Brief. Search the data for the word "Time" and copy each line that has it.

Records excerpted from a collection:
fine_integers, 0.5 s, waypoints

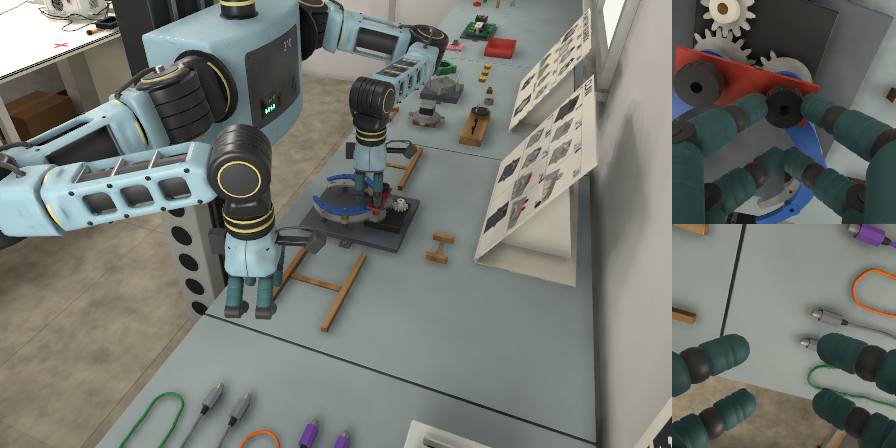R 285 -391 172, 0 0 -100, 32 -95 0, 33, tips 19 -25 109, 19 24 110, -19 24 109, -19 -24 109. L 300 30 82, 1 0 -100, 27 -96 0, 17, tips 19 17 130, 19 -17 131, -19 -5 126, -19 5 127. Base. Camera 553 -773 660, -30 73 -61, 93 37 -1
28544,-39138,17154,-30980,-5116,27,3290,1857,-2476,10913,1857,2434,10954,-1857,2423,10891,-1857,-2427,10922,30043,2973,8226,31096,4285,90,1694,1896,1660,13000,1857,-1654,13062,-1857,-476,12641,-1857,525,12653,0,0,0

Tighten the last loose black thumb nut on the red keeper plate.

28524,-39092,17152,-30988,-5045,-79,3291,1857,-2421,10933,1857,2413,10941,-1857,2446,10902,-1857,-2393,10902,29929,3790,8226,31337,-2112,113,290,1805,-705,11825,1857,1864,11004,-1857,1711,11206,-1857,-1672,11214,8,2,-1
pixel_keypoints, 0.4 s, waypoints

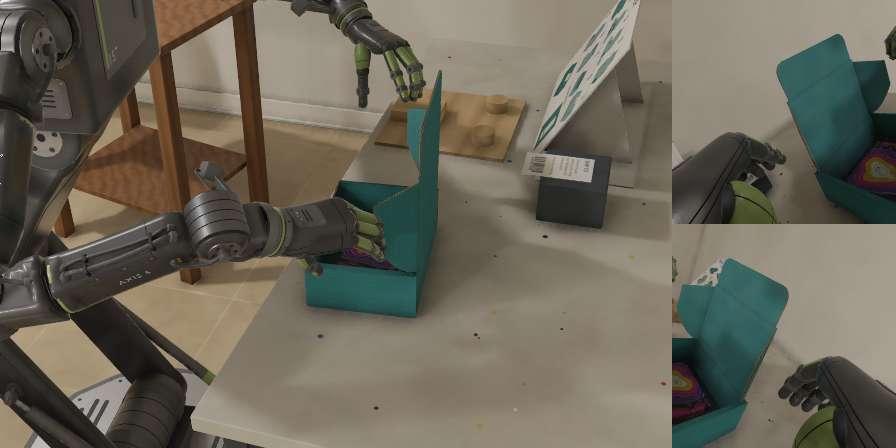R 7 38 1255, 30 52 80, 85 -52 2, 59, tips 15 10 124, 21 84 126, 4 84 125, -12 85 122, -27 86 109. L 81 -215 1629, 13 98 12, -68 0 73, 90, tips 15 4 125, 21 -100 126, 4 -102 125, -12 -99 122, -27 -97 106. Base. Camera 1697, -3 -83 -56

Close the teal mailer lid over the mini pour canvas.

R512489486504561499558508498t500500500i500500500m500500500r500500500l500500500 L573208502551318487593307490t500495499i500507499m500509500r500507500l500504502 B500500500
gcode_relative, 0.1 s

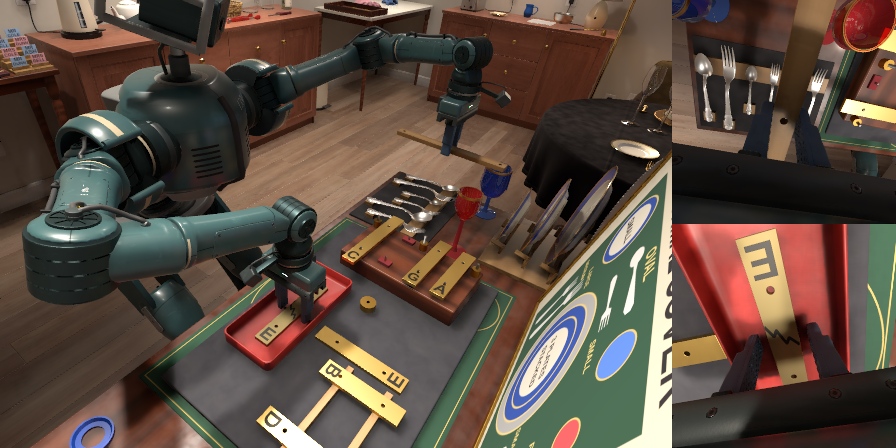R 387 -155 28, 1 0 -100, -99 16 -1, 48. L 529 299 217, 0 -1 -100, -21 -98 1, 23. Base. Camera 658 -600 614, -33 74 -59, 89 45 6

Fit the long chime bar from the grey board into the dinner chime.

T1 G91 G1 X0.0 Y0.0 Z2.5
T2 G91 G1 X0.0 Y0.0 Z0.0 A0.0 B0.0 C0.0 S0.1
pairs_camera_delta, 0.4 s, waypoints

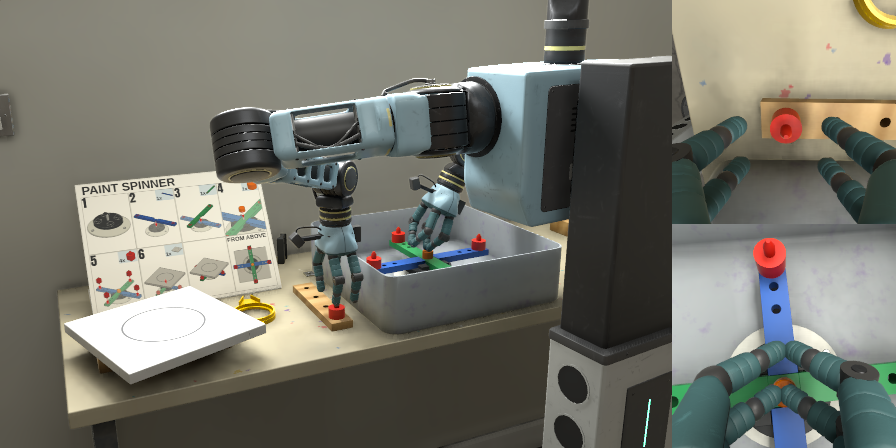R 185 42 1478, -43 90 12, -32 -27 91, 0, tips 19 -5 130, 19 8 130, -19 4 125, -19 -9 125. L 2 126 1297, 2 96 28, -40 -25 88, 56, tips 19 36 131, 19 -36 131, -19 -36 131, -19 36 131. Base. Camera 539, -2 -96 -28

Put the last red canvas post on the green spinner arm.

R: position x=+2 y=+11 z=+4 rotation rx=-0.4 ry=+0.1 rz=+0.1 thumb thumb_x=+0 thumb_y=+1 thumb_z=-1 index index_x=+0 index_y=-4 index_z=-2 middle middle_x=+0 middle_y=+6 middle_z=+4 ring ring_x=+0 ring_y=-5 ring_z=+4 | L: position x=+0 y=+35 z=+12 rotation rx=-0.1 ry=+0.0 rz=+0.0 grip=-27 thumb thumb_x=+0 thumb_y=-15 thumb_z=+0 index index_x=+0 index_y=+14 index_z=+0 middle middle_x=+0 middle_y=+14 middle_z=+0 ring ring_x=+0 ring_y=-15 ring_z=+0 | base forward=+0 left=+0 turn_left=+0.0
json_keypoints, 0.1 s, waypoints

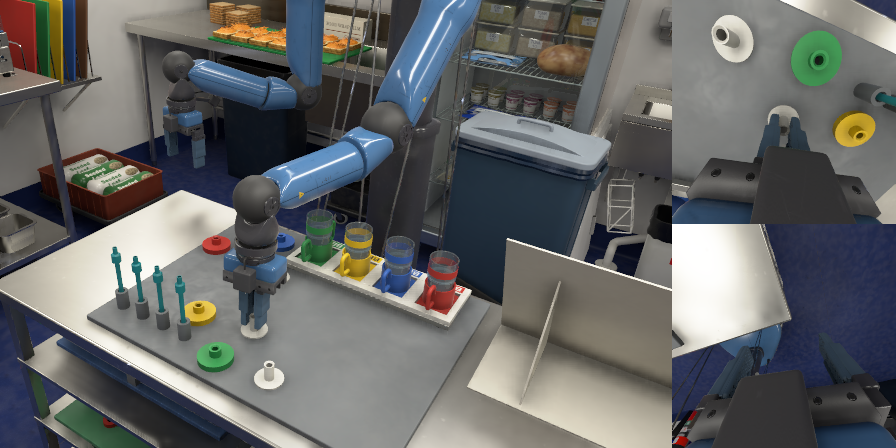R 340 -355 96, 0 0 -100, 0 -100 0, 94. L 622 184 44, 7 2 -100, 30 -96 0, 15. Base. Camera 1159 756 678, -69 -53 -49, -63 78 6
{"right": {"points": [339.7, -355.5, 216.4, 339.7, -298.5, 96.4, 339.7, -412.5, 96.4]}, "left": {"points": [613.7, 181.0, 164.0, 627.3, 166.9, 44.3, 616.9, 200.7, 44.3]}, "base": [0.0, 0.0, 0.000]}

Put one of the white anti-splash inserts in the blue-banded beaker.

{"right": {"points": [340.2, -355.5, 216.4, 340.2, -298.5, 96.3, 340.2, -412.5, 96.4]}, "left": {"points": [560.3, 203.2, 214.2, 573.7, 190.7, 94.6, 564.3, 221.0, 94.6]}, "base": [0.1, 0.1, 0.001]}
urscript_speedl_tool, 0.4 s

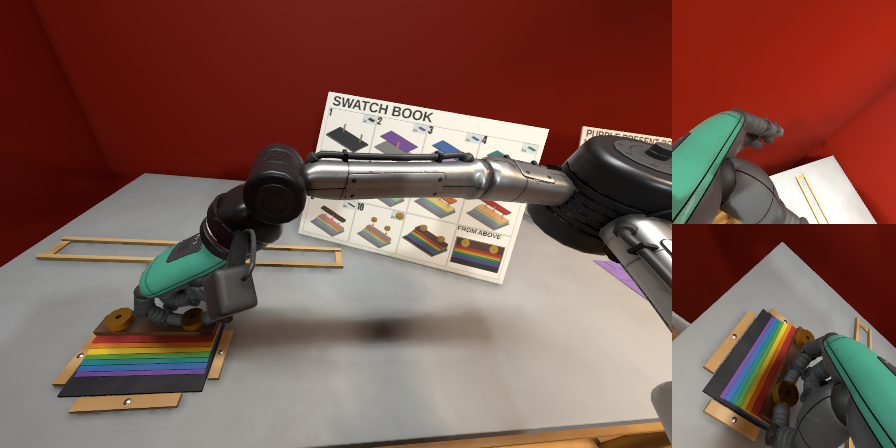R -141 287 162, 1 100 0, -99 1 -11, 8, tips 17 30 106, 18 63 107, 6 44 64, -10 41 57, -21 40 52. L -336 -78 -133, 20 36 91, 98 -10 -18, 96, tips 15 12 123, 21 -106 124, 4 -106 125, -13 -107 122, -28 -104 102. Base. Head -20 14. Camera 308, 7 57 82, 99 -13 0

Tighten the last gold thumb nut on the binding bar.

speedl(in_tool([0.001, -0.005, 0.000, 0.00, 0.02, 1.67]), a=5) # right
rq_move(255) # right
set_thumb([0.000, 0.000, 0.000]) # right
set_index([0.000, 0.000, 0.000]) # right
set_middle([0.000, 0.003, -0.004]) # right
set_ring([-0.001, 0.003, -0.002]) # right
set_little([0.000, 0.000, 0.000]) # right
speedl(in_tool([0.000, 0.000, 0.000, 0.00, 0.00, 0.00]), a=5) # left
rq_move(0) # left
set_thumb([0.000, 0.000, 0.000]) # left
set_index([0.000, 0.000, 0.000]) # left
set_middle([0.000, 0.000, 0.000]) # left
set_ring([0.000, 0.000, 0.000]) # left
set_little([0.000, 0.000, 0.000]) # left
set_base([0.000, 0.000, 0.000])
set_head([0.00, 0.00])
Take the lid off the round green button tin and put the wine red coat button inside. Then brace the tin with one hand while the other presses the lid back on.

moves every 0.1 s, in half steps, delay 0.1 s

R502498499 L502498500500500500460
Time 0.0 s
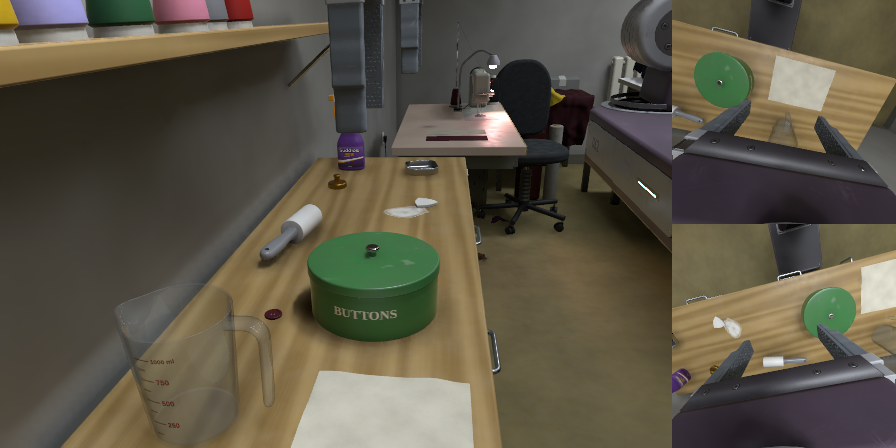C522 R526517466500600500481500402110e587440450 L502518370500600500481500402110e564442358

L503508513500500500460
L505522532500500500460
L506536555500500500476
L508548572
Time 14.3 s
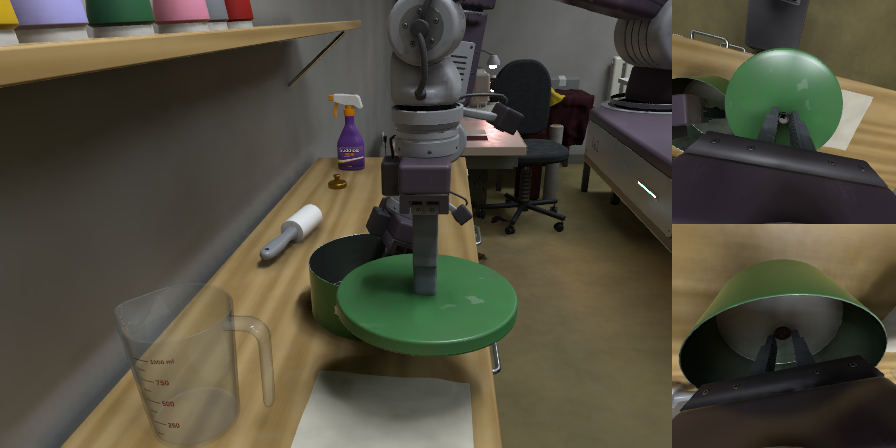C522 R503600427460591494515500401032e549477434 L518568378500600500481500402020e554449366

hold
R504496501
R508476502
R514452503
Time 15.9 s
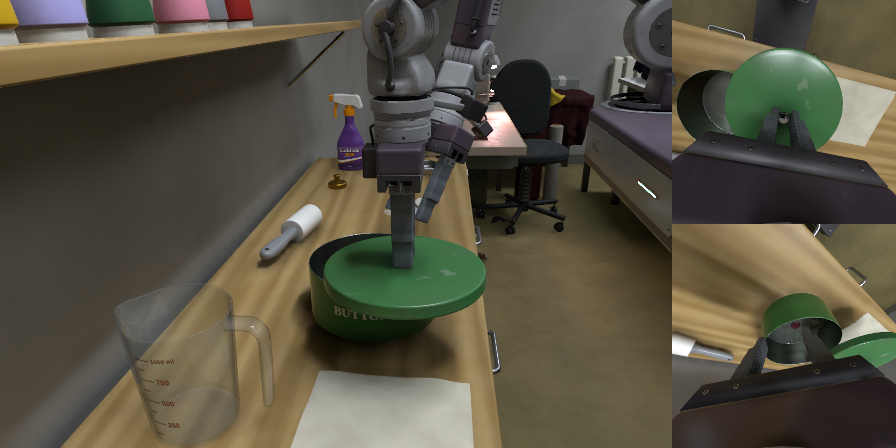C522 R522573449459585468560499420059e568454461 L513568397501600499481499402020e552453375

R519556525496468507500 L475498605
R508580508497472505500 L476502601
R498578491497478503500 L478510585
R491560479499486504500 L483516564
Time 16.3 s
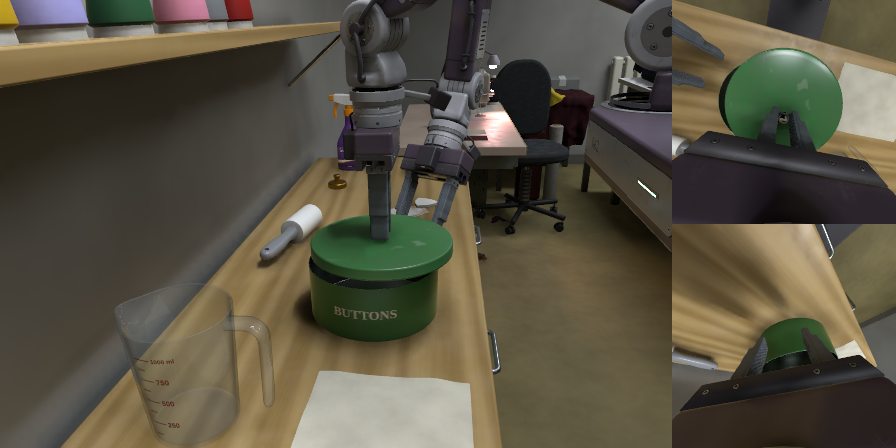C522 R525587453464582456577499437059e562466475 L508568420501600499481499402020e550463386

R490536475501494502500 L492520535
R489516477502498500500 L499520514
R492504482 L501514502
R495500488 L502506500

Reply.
Time 0.0 s
Time 14.3 s
Time 15.9 s
Time 16.3 s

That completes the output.